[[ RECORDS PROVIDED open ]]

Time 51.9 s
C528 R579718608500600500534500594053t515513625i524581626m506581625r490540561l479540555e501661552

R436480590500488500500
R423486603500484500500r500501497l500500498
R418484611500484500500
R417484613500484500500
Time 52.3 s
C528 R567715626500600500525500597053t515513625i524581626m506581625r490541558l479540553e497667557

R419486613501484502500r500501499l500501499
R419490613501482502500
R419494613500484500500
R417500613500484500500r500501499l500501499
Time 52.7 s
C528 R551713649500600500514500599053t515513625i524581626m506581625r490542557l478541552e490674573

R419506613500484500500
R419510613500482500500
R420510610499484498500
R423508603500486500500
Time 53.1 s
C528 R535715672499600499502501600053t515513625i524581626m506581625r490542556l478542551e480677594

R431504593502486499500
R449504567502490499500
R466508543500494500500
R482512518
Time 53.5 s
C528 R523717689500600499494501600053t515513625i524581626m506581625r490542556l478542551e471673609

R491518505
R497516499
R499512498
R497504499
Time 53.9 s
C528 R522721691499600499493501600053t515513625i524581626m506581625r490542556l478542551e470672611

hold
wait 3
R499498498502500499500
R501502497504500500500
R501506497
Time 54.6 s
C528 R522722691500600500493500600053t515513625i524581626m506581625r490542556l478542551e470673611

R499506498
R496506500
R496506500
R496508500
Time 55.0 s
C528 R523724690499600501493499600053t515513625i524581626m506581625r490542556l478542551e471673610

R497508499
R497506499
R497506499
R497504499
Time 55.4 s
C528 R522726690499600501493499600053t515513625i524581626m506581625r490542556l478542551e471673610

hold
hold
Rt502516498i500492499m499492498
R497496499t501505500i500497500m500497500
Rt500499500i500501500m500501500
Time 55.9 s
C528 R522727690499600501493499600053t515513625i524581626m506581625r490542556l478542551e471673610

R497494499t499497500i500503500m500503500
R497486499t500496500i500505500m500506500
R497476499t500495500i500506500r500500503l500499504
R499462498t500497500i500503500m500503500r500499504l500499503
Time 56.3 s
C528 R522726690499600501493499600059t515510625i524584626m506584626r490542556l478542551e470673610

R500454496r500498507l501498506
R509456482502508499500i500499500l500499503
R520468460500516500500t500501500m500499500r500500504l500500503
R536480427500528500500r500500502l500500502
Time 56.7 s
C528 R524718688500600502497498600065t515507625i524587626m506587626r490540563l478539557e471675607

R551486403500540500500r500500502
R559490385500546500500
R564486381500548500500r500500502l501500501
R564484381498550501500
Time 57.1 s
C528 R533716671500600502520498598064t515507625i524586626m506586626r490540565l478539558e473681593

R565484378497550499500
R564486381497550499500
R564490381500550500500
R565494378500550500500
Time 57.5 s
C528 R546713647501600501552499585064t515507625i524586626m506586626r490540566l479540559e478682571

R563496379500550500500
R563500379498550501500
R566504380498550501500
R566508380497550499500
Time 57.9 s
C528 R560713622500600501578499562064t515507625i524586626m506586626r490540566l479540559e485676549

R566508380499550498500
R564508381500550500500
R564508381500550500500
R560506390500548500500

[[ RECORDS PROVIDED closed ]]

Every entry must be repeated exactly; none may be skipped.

Time 51.9 s
C528 R579718608500600500534500594053t515513625i524581626m506581625r490540561l479540555e501661552

R436480590500488500500
R423486603500484500500r500501497l500500498
R418484611500484500500
R417484613500484500500
Time 52.3 s
C528 R567715626500600500525500597053t515513625i524581626m506581625r490541558l479540553e497667557

R419486613501484502500r500501499l500501499
R419490613501482502500
R419494613500484500500
R417500613500484500500r500501499l500501499
Time 52.7 s
C528 R551713649500600500514500599053t515513625i524581626m506581625r490542557l478541552e490674573

R419506613500484500500
R419510613500482500500
R420510610499484498500
R423508603500486500500
Time 53.1 s
C528 R535715672499600499502501600053t515513625i524581626m506581625r490542556l478542551e480677594

R431504593502486499500
R449504567502490499500
R466508543500494500500
R482512518
Time 53.5 s
C528 R523717689500600499494501600053t515513625i524581626m506581625r490542556l478542551e471673609

R491518505
R497516499
R499512498
R497504499
Time 53.9 s
C528 R522721691499600499493501600053t515513625i524581626m506581625r490542556l478542551e470672611

hold
wait 3
R499498498502500499500
R501502497504500500500
R501506497
Time 54.6 s
C528 R522722691500600500493500600053t515513625i524581626m506581625r490542556l478542551e470673611

R499506498
R496506500
R496506500
R496508500
Time 55.0 s
C528 R523724690499600501493499600053t515513625i524581626m506581625r490542556l478542551e471673610

R497508499
R497506499
R497506499
R497504499
Time 55.4 s
C528 R522726690499600501493499600053t515513625i524581626m506581625r490542556l478542551e471673610

hold
hold
Rt502516498i500492499m499492498
R497496499t501505500i500497500m500497500
Rt500499500i500501500m500501500
Time 55.9 s
C528 R522727690499600501493499600053t515513625i524581626m506581625r490542556l478542551e471673610

R497494499t499497500i500503500m500503500
R497486499t500496500i500505500m500506500
R497476499t500495500i500506500r500500503l500499504
R499462498t500497500i500503500m500503500r500499504l500499503
Time 56.3 s
C528 R522726690499600501493499600059t515510625i524584626m506584626r490542556l478542551e470673610

R500454496r500498507l501498506
R509456482502508499500i500499500l500499503
R520468460500516500500t500501500m500499500r500500504l500500503
R536480427500528500500r500500502l500500502
Time 56.7 s
C528 R524718688500600502497498600065t515507625i524587626m506587626r490540563l478539557e471675607

R551486403500540500500r500500502
R559490385500546500500
R564486381500548500500r500500502l501500501
R564484381498550501500
Time 57.1 s
C528 R533716671500600502520498598064t515507625i524586626m506586626r490540565l478539558e473681593

R565484378497550499500
R564486381497550499500
R564490381500550500500
R565494378500550500500
Time 57.5 s
C528 R546713647501600501552499585064t515507625i524586626m506586626r490540566l479540559e478682571

R563496379500550500500
R563500379498550501500
R566504380498550501500
R566508380497550499500
Time 57.9 s
C528 R560713622500600501578499562064t515507625i524586626m506586626r490540566l479540559e485676549

R566508380499550498500
R564508381500550500500
R564508381500550500500
R560506390500548500500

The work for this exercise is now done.